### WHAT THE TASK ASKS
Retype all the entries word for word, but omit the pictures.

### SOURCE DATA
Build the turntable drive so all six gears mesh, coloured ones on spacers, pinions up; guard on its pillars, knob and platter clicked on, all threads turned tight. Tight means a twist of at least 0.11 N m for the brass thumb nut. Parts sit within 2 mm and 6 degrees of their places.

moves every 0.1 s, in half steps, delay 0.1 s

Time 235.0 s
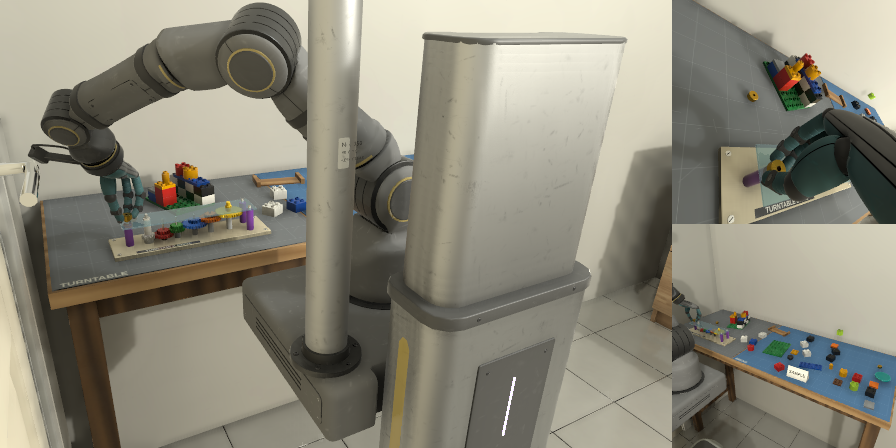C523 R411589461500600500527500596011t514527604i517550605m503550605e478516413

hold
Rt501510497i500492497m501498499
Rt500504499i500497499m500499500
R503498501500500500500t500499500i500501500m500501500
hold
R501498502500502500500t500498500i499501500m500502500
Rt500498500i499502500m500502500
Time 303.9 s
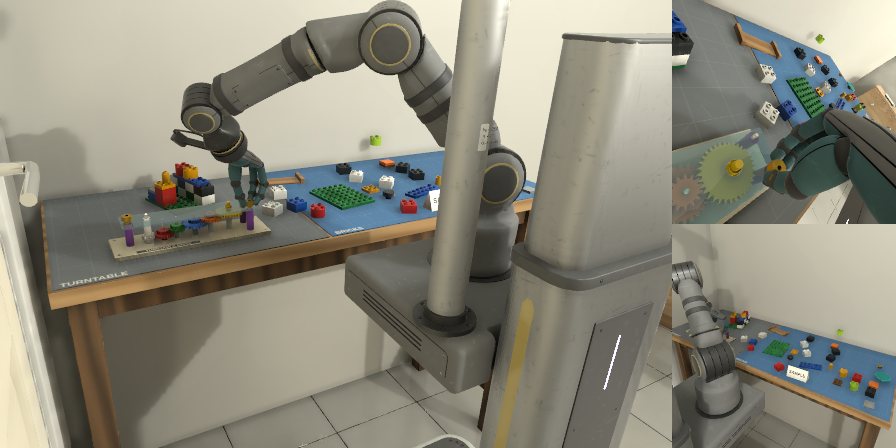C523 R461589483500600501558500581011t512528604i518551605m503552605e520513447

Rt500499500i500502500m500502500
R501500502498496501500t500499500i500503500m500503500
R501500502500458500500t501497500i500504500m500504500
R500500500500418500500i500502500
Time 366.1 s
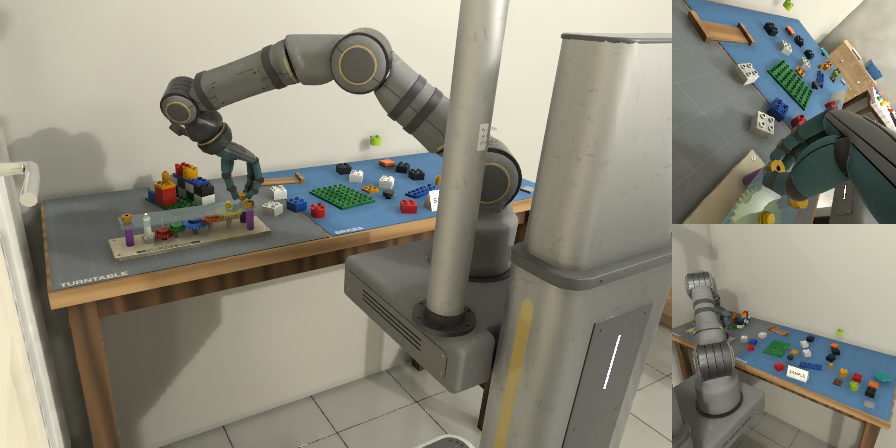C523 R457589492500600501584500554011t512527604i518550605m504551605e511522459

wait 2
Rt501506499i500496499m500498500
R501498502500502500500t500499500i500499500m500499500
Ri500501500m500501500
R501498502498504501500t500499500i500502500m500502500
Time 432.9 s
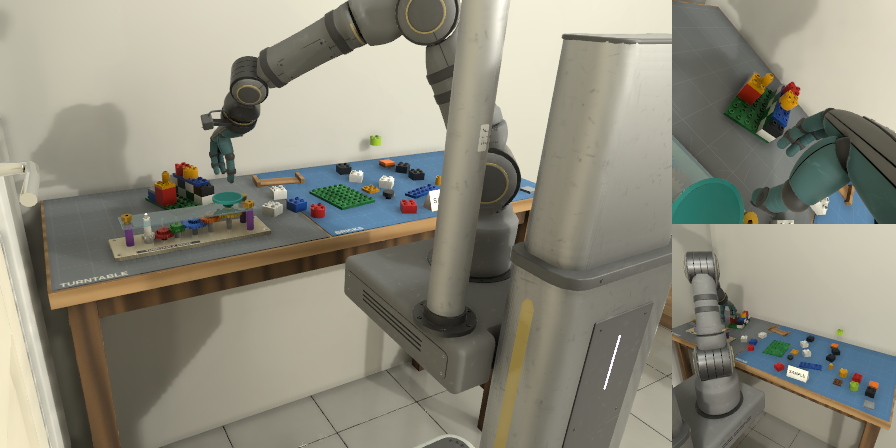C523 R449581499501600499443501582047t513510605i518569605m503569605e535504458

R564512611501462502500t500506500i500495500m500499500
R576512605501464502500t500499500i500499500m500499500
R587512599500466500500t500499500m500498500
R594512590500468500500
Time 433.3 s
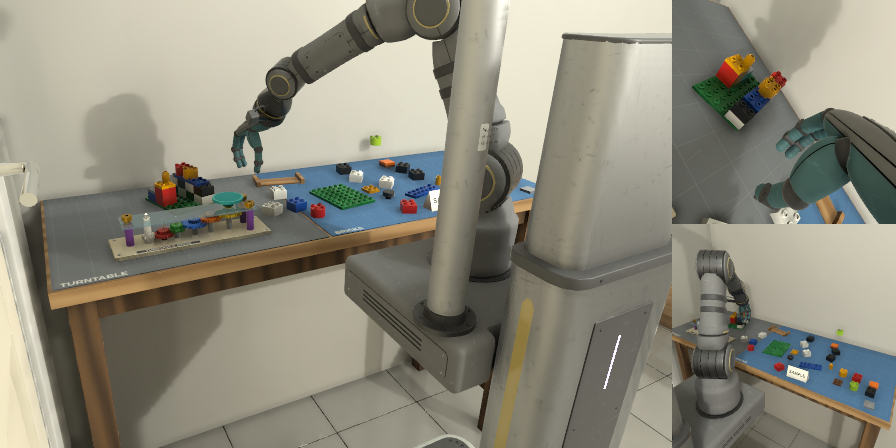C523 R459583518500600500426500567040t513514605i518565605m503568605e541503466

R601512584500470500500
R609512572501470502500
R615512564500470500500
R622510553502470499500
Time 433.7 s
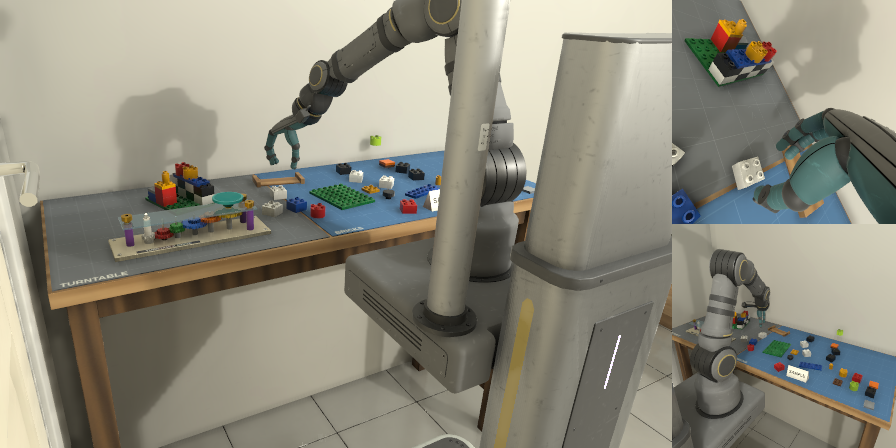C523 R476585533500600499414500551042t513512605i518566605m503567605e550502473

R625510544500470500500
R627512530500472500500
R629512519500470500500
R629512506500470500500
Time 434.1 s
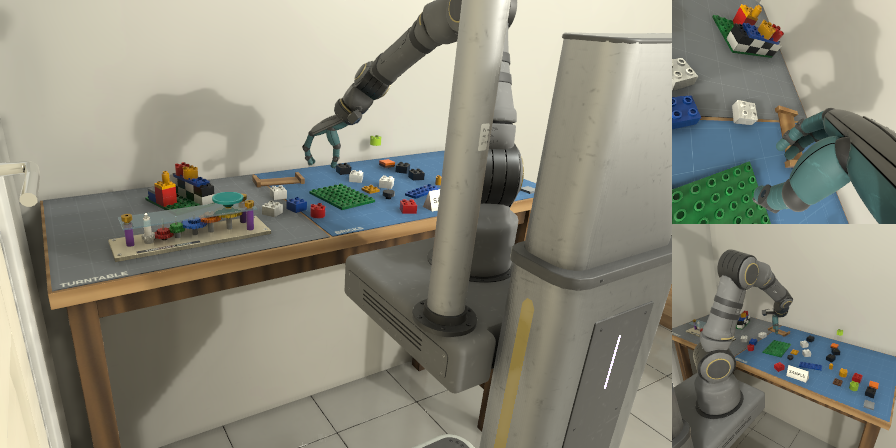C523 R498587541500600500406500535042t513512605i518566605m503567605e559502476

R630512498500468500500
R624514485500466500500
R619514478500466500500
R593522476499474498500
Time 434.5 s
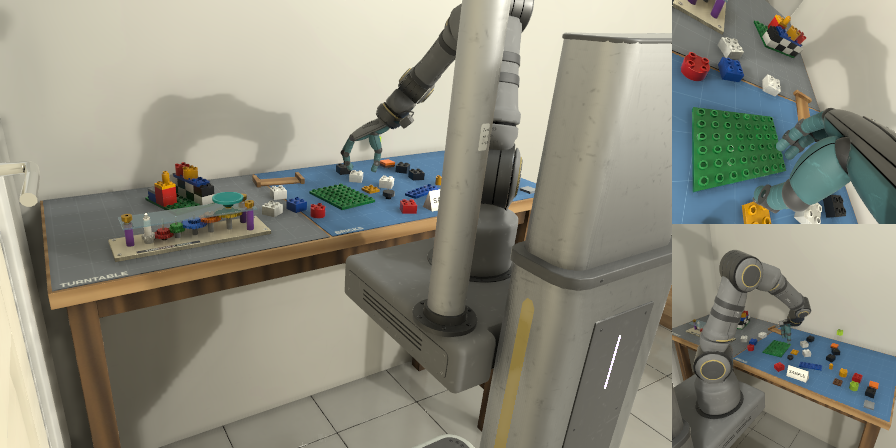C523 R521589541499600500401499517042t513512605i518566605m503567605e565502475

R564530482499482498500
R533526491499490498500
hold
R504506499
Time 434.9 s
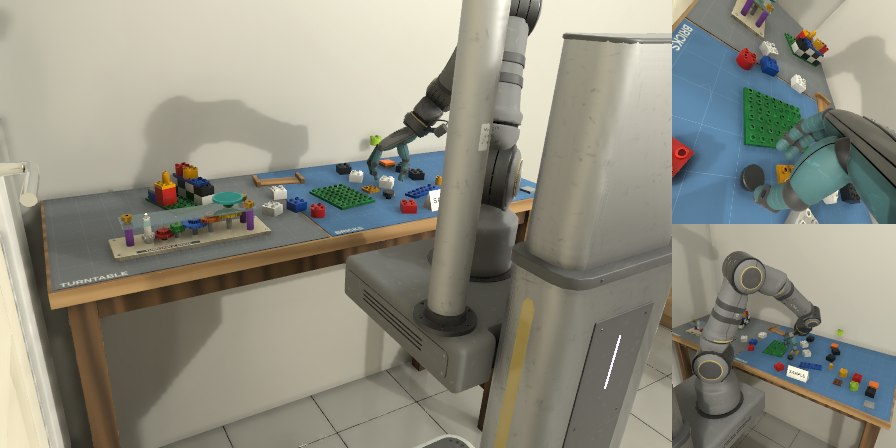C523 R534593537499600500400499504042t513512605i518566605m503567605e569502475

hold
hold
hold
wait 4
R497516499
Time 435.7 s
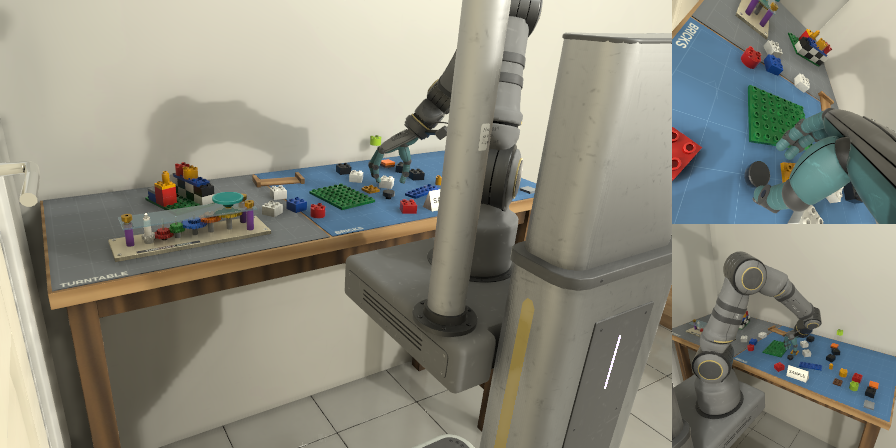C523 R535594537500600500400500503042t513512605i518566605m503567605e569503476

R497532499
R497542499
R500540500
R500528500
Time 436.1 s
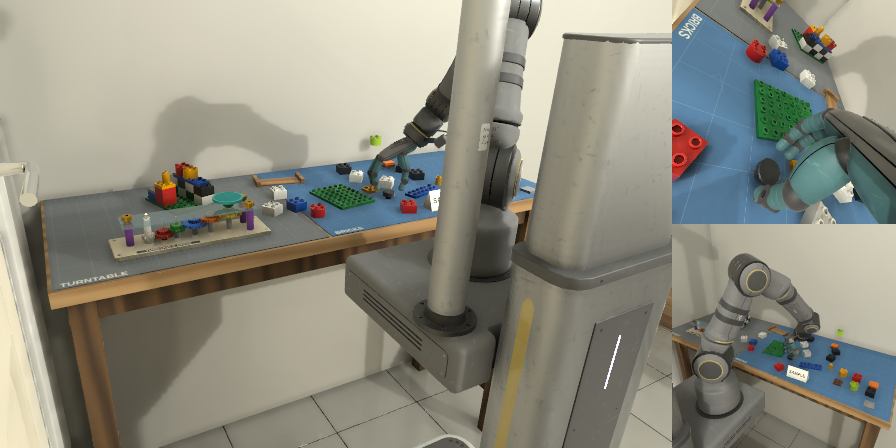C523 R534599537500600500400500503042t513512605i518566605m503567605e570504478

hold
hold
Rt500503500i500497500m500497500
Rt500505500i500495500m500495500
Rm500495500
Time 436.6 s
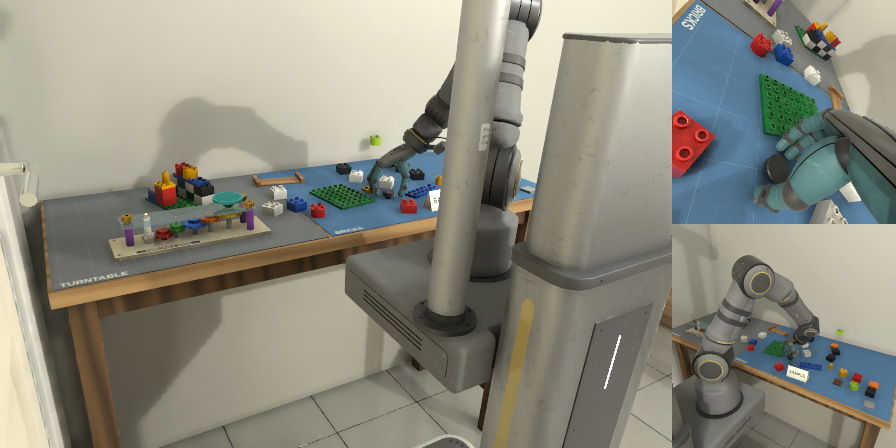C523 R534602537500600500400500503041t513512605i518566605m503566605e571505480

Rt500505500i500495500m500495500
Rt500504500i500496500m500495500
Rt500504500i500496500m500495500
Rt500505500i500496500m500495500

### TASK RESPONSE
Build the turntable drive so all six gears mesh, coloured ones on spacers, pinions up; guard on its pillars, knob and platter clicked on, all threads turned tight. Tight means a twist of at least 0.11 N m for the brass thumb nut. Parts sit within 2 mm and 6 degrees of their places.

moves every 0.1 s, in half steps, delay 0.1 s

Time 235.0 s
C523 R411589461500600500527500596011t514527604i517550605m503550605e478516413

hold
Rt501510497i500492497m501498499
Rt500504499i500497499m500499500
R503498501500500500500t500499500i500501500m500501500
hold
R501498502500502500500t500498500i499501500m500502500
Rt500498500i499502500m500502500
Time 303.9 s
C523 R461589483500600501558500581011t512528604i518551605m503552605e520513447

Rt500499500i500502500m500502500
R501500502498496501500t500499500i500503500m500503500
R501500502500458500500t501497500i500504500m500504500
R500500500500418500500i500502500
Time 366.1 s
C523 R457589492500600501584500554011t512527604i518550605m504551605e511522459

wait 2
Rt501506499i500496499m500498500
R501498502500502500500t500499500i500499500m500499500
Ri500501500m500501500
R501498502498504501500t500499500i500502500m500502500
Time 432.9 s
C523 R449581499501600499443501582047t513510605i518569605m503569605e535504458

R564512611501462502500t500506500i500495500m500499500
R576512605501464502500t500499500i500499500m500499500
R587512599500466500500t500499500m500498500
R594512590500468500500
Time 433.3 s
C523 R459583518500600500426500567040t513514605i518565605m503568605e541503466

R601512584500470500500
R609512572501470502500
R615512564500470500500
R622510553502470499500
Time 433.7 s
C523 R476585533500600499414500551042t513512605i518566605m503567605e550502473

R625510544500470500500
R627512530500472500500
R629512519500470500500
R629512506500470500500
Time 434.1 s
C523 R498587541500600500406500535042t513512605i518566605m503567605e559502476

R630512498500468500500
R624514485500466500500
R619514478500466500500
R593522476499474498500
Time 434.5 s
C523 R521589541499600500401499517042t513512605i518566605m503567605e565502475

R564530482499482498500
R533526491499490498500
hold
R504506499
Time 434.9 s
C523 R534593537499600500400499504042t513512605i518566605m503567605e569502475

hold
hold
hold
wait 4
R497516499
Time 435.7 s
C523 R535594537500600500400500503042t513512605i518566605m503567605e569503476

R497532499
R497542499
R500540500
R500528500
Time 436.1 s
C523 R534599537500600500400500503042t513512605i518566605m503567605e570504478

hold
hold
Rt500503500i500497500m500497500
Rt500505500i500495500m500495500
Rm500495500
Time 436.6 s
C523 R534602537500600500400500503041t513512605i518566605m503566605e571505480

Rt500505500i500495500m500495500
Rt500504500i500496500m500495500
Rt500504500i500496500m500495500
Rt500505500i500496500m500495500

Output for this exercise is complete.